115 Byron—who was a celebrity indeed—has his say about the “eighty greatest living poets”;
116 Leopardi wrote that “Fame, in literature, is sweet when a man nourishes it in silence and solitude as a foundation for new enterprises. But when it is enjoyed in the world and society, it is nothing.”
117
Of the modern loss of this necessity for spiritual silence, perhaps the greatest of all modern deprivations for the life of the mind and imagination—for the soul, as it used to be called—Montale has said: “Only a man who lives in solitude can speak of the fatal isolation we suffer under this inhuman, mass-produced communication.
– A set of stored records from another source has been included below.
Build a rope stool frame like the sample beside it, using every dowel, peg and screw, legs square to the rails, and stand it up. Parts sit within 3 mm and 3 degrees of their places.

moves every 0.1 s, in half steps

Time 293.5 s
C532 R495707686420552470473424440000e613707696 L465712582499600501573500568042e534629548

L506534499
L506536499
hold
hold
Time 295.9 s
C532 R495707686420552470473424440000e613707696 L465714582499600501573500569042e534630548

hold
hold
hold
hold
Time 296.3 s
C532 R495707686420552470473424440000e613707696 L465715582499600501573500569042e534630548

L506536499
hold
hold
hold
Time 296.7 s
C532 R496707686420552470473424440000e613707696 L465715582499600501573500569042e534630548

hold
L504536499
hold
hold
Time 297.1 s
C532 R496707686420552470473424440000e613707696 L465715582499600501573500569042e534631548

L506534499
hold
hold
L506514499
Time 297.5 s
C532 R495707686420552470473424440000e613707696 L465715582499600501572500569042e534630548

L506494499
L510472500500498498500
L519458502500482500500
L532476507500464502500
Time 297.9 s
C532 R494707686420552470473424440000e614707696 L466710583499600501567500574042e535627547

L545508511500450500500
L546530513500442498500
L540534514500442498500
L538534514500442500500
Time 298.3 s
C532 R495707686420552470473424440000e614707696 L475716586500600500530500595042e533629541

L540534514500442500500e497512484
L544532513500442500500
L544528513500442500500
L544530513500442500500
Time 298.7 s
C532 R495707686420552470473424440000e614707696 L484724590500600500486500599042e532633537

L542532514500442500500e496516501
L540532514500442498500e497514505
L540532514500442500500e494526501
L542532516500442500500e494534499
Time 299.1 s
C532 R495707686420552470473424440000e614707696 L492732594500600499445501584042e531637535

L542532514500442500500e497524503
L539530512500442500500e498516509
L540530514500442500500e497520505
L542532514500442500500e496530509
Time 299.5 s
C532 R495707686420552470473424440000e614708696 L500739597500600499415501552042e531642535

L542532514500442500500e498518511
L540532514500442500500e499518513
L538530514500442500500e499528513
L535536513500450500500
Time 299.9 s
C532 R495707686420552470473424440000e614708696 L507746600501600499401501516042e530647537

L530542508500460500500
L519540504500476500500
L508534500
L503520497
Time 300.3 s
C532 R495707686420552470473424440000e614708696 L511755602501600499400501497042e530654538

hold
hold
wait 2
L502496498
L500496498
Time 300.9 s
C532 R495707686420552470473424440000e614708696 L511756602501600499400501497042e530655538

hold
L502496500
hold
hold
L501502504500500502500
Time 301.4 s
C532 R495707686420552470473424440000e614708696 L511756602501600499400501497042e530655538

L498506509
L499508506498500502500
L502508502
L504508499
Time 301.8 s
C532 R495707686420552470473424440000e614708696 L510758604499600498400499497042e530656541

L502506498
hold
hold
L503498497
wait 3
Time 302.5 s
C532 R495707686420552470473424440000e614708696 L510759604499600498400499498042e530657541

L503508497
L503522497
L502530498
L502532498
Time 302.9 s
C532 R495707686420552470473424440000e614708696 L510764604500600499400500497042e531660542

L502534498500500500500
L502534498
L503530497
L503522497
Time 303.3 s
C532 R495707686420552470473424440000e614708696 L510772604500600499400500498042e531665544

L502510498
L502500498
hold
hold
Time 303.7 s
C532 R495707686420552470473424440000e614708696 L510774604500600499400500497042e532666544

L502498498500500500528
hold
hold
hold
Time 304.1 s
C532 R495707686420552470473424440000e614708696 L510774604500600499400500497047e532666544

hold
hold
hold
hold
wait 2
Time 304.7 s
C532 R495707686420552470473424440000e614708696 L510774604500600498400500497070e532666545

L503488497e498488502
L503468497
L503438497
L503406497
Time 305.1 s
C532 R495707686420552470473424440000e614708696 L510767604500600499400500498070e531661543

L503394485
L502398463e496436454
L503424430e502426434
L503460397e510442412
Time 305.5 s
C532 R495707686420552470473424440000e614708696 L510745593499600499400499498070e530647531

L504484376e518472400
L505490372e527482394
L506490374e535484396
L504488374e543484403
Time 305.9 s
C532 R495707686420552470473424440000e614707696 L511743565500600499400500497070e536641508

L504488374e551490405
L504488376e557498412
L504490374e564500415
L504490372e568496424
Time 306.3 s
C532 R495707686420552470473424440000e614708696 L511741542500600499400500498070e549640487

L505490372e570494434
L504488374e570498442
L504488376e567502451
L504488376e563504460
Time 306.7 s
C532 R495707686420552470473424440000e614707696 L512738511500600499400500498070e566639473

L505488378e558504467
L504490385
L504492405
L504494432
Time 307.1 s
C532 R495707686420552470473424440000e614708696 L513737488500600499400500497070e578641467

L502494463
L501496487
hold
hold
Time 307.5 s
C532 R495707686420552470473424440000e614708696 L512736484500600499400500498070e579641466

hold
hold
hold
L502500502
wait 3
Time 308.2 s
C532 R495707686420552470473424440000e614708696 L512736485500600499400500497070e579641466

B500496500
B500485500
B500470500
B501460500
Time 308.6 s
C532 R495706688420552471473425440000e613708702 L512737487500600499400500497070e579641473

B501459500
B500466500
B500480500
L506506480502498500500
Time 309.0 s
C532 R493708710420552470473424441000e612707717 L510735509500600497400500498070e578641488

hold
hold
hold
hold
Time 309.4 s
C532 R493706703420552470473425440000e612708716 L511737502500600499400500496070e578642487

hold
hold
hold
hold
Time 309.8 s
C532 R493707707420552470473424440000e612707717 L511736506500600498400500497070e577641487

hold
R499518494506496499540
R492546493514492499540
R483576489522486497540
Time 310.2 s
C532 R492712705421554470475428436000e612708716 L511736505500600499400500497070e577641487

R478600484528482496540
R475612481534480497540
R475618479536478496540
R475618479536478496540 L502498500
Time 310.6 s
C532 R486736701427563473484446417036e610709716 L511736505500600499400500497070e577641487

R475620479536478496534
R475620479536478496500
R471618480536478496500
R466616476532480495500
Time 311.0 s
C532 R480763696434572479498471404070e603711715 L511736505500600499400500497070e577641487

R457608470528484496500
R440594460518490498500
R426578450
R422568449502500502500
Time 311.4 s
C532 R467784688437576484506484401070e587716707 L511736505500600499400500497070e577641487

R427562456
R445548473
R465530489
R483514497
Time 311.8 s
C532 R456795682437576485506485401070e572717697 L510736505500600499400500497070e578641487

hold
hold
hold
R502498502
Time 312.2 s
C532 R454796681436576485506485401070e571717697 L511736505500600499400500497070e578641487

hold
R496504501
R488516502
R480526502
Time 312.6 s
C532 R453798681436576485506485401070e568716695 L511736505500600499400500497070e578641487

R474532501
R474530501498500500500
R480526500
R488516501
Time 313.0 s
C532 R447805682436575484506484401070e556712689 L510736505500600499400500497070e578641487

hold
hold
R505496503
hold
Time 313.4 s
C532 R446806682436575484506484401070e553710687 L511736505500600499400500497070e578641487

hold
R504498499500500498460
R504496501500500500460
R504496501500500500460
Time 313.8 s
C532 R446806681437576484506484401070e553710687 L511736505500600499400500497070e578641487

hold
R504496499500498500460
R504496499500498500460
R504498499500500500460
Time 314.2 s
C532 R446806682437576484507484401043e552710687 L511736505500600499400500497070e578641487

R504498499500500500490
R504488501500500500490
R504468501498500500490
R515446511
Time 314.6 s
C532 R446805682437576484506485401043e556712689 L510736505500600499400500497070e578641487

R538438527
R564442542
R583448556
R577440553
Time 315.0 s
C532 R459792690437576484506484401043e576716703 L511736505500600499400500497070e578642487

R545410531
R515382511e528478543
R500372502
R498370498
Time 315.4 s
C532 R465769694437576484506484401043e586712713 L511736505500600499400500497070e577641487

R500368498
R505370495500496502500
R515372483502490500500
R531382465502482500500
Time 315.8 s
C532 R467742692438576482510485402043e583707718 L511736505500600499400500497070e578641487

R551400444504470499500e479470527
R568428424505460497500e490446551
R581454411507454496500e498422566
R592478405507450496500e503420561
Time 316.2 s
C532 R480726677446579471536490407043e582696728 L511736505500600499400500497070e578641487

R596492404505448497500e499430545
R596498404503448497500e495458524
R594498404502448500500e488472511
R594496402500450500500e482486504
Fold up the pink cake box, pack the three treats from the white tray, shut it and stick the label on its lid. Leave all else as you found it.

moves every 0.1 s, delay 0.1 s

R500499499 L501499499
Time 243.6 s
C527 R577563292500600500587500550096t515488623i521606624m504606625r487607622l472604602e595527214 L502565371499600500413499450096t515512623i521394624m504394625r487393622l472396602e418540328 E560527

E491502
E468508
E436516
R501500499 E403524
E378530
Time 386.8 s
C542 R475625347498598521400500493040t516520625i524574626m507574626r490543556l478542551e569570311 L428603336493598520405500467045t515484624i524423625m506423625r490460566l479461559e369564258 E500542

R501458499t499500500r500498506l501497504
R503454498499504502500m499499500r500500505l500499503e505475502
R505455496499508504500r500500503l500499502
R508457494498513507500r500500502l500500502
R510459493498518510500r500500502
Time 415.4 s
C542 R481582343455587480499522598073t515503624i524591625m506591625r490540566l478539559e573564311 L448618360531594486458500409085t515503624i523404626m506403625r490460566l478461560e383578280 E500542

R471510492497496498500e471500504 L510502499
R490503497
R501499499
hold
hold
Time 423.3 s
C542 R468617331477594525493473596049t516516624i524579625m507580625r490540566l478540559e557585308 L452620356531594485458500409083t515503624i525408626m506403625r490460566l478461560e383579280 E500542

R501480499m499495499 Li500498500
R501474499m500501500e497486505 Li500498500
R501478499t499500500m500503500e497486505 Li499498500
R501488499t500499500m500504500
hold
Being in fashion and famous seems now the only accepted role for the contemporary artists…and I ask myself where this absurdity will lead us. Personal responsibility demands patience and solitude, and both these factors are dismissed by the modern world.”
118
Some years ago in the time when the executive branch of government still sought sporadically to distinguish this country’s poets, I was invited one evening to the apartment of a prominent politician to hear a poet read. The poet had submitted the names of twenty or so friends—mostly other poets—whom he wished to be present. When we arrived we learned that the official who had invited us would not be present, having been detained, as his wife said, “at an important political meeting.” This lady then conducted the affair, and our friend the poet read several poems. When he had finished reading, there was a short silence, and the hostess said, “Well, let’s get the ball rolling.” By which we understood we were supposed to discuss what we had just heard. As no one spoke, she said, “I’ll start off. W. H. Auden said that the history of Europe would be exactly the same, wars and persecutions, and so on, if no poem had ever been written and art had never existed.”
This time there was a still longer silence. And then Cleanth Brooks, I think it was, said, “Well, it might be just the same. But would it be worth reading?”